0:0:1:0:0:0:0:0:0:0:0:0:0:0:0:0:0:0:0:0:0:0:1:0:0:0:0:0:0:0:0:0:0:0:0:0:0:0:0:0:0:
0:0:1:0:0:0:0:0:0:0:0:0:0:0:0:0:0:0:0:0:0:0:0:1:0:2:0:0:0:0:0:0:0:1:1:0:0:0:0:0:0:
0:0:0:0:0:0:0:0:0:87:90:0:0:0:0:0:0:0:0:0:0:0:0:0:0:0:0:0:0:0:0:0:1:0:0:0:0:0:0:0:
0:0:0:0:0:0:0:0:0:0:0:1:0:0:0:0:0:0:0:0:0:0:0:0:0:0:0:0:0:0:0:1:0:0:0:0:0:0:0:0:0:
0:0:0:0:0:0:0:0:0:0:0:0:1:0:0:88:89:89:98:86:89:90:177:87:87:89:65:0:0:0:

In other words, even though there was a conversion queue stacked for the cronjob,  task.php typically executes under 1 sec elapsed processing every 2-3 mins. The exception was a short burst of 3 mins batch processing maybe 45 mins in and then a solid burst of 19mins to complete the conversion another 45 mins later.  This started about a third of the way through the post re-indexing so the step-up didn't occur on a functional boundary.

BTW, this why you really don't want to click the "manually run them now"  option because seems to lock you into this trickle mode for the entire conversion.  I do have to wonder if your developers have ever done timed conversions on representative customer databases.

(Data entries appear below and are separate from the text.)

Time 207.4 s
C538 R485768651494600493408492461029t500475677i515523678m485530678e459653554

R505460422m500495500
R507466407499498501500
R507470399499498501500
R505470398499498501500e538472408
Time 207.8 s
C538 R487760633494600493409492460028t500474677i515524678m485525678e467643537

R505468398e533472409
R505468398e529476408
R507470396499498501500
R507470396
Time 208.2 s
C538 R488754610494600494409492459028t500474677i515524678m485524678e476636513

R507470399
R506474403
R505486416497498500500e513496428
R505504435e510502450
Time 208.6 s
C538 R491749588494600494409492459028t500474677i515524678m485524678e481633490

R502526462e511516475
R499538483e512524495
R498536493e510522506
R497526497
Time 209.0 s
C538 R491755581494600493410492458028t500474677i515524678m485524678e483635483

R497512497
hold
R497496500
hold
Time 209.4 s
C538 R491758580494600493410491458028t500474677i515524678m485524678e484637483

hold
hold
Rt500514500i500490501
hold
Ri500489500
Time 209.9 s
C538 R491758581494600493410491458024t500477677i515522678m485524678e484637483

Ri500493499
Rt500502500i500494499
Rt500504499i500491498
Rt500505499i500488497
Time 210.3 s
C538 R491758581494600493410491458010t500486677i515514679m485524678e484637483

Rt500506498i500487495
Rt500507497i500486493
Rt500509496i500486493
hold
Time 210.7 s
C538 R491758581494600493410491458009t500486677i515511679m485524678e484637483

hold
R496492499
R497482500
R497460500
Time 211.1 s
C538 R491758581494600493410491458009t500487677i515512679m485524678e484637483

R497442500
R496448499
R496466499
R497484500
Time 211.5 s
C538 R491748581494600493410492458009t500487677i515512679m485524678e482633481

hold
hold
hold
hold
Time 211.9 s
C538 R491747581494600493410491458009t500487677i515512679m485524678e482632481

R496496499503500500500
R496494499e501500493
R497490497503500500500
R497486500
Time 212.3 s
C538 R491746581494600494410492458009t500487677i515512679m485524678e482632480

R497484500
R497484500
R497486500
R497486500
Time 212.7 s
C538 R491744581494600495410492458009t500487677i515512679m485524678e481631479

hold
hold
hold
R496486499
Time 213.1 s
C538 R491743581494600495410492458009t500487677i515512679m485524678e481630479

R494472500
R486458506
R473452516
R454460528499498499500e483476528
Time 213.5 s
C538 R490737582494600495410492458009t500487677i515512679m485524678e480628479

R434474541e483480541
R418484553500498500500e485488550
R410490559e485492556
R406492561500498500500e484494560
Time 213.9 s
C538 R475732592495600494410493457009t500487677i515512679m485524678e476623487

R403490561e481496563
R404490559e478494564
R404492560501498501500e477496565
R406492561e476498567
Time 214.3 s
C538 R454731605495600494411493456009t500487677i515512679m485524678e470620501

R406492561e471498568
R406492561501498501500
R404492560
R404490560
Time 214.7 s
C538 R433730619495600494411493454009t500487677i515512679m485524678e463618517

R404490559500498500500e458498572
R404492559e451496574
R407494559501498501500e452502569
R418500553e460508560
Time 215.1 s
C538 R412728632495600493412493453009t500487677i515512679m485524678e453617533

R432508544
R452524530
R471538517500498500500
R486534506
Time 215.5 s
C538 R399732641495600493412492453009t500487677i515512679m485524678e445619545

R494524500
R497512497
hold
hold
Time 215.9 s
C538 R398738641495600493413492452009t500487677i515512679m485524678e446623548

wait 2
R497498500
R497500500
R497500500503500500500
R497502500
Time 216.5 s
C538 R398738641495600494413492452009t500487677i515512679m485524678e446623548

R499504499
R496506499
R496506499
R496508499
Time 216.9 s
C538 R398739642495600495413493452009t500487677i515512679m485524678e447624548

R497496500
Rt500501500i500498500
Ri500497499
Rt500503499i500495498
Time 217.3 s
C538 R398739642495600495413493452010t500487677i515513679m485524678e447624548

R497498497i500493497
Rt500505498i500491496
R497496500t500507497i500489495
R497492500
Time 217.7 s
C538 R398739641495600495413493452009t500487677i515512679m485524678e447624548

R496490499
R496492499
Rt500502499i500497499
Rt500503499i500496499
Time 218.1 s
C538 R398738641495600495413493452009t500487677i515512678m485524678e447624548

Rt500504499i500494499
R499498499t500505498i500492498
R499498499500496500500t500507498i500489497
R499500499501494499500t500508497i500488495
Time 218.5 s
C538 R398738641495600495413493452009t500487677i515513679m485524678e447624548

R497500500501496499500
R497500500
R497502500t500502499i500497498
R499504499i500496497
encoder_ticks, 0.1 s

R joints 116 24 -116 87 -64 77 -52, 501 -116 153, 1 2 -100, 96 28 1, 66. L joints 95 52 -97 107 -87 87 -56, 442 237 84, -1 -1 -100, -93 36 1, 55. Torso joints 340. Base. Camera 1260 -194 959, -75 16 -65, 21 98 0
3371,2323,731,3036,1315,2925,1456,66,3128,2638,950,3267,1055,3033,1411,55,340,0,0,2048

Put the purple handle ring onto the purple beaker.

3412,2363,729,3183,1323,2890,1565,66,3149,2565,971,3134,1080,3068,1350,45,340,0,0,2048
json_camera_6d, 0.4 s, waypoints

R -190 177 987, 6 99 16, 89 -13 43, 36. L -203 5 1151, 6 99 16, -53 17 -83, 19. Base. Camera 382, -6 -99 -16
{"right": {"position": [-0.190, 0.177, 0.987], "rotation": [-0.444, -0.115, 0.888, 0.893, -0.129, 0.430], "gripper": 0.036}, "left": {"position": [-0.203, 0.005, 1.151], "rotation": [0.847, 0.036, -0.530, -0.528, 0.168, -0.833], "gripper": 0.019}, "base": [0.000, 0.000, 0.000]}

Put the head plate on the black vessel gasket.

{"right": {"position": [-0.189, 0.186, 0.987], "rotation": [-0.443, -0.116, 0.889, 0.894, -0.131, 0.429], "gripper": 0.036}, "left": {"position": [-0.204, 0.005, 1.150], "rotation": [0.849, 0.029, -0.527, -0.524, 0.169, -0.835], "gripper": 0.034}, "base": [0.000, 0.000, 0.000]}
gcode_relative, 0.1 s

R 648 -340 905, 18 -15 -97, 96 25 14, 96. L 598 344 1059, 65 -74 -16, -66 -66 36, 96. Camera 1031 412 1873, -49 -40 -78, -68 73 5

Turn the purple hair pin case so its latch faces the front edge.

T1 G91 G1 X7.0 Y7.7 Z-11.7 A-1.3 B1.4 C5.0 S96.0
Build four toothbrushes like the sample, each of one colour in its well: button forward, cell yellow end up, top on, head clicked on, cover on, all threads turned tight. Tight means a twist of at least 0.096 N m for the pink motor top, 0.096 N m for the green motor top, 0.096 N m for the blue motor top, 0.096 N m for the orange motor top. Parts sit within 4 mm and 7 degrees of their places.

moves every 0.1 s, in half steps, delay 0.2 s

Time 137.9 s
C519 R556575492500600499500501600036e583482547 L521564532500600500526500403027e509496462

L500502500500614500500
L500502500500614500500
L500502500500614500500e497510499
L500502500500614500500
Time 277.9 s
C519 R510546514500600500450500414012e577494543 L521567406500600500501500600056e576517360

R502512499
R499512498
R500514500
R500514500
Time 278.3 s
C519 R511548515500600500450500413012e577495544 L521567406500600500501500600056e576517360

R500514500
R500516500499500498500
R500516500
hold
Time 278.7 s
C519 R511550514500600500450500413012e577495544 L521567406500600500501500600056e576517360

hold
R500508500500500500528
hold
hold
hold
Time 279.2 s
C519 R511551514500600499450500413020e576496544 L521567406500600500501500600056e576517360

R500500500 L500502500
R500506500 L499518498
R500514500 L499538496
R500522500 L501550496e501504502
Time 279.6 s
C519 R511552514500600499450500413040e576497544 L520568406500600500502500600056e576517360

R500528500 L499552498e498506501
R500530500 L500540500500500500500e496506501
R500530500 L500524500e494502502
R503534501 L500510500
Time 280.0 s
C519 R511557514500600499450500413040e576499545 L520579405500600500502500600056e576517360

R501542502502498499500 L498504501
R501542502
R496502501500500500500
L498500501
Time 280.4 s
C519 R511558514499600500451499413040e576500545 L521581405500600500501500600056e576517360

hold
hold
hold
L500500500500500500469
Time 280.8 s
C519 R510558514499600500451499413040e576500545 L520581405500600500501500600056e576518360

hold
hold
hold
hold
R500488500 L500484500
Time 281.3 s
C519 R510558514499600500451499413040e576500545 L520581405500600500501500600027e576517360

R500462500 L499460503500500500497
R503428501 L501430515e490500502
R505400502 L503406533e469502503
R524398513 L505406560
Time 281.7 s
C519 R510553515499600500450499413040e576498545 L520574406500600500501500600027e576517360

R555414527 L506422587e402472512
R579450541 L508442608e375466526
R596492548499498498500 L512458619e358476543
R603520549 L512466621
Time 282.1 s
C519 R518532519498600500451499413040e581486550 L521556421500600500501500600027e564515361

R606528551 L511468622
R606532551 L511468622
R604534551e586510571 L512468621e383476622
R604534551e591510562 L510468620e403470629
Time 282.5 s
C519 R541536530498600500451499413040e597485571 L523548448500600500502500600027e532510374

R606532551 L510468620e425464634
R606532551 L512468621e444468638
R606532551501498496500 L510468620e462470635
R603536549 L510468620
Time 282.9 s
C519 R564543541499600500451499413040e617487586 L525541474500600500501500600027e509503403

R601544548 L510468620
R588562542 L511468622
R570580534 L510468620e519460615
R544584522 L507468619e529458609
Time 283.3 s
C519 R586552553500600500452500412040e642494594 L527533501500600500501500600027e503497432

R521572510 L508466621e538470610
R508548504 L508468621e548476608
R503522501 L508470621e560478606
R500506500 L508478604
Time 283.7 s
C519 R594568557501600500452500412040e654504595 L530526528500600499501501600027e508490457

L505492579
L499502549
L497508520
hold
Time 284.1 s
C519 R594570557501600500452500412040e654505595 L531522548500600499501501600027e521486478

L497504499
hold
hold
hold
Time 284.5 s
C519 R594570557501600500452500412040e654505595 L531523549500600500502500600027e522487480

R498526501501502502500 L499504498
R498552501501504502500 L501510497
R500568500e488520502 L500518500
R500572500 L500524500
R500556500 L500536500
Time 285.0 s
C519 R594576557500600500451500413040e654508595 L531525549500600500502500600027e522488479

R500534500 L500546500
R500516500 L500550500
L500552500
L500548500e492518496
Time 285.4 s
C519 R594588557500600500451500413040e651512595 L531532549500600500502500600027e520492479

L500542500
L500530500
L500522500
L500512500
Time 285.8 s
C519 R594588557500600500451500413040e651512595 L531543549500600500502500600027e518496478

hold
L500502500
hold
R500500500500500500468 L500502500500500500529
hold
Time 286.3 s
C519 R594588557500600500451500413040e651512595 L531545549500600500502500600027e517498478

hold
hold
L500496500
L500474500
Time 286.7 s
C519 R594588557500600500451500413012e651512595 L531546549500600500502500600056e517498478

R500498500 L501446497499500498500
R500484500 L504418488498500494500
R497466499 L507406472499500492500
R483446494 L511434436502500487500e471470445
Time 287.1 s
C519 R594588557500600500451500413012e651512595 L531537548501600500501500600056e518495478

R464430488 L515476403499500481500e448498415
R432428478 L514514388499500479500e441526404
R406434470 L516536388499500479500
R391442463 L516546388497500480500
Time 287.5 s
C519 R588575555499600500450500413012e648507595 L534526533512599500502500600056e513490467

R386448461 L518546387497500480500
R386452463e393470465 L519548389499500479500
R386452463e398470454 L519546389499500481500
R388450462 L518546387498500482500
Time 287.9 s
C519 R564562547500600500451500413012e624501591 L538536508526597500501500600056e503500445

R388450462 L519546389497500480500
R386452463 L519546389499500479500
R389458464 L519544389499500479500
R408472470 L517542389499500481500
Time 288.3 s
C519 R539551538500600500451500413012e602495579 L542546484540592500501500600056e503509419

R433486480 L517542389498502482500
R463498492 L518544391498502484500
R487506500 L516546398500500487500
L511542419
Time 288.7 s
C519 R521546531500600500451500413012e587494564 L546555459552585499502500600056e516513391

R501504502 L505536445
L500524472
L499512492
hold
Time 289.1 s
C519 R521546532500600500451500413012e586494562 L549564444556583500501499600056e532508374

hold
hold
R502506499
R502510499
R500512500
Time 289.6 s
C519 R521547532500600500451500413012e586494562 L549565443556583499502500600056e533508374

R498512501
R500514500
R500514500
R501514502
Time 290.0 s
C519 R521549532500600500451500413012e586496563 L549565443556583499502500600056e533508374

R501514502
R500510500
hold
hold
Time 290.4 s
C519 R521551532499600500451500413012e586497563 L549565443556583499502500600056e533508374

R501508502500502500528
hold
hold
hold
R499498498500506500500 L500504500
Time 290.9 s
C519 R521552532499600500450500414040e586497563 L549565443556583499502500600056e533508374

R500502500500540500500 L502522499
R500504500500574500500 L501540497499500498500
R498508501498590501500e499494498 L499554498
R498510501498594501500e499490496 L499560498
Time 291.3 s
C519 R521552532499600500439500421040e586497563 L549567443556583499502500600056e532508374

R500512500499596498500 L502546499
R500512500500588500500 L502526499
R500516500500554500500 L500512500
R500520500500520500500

I am going to draw a line under this because a ~3hr migration downtime is good enough for us.  Better than the ~30hrs in our early trials on a test laptop.

Thanks for your attention, Marc 😊

  • 2 weeks later...
Posted

@Marc Stridgen,

Just an update.  The live cut-over went smoothly.  One extra step that I did do was to revalidate the licence key immediately after relocating to the new server.  I also upped the REBUILD constants by 5× in the config.  Likewise I pause the cron task and used a bash loop on my FPM container:

for ((i=1;i<1000;i=i+1)); do 
>   ((t=SECONDS))
>   php -d memory_limit=-1 -d max_execution_time=0 \
>       /var/www/ipb/applications/core/interface/task/task.php \
>       9e0ff925b30af547068652c6ee9929c7
>   ((t=SECONDS-t))
>   echo -n "$t:" 
>   sleep 10
> done

179:86:85:85:87:91:88:86:89:89:84:78:76:78:160:82:77:91:80:79:80:84:87:84:86:81:80:166:83:84:83:82:82:74:74:86:181:74:71:24:0:0:...

You can see the solid PHP task script running with no time metering.  Still about 15× faster than my earlier trials.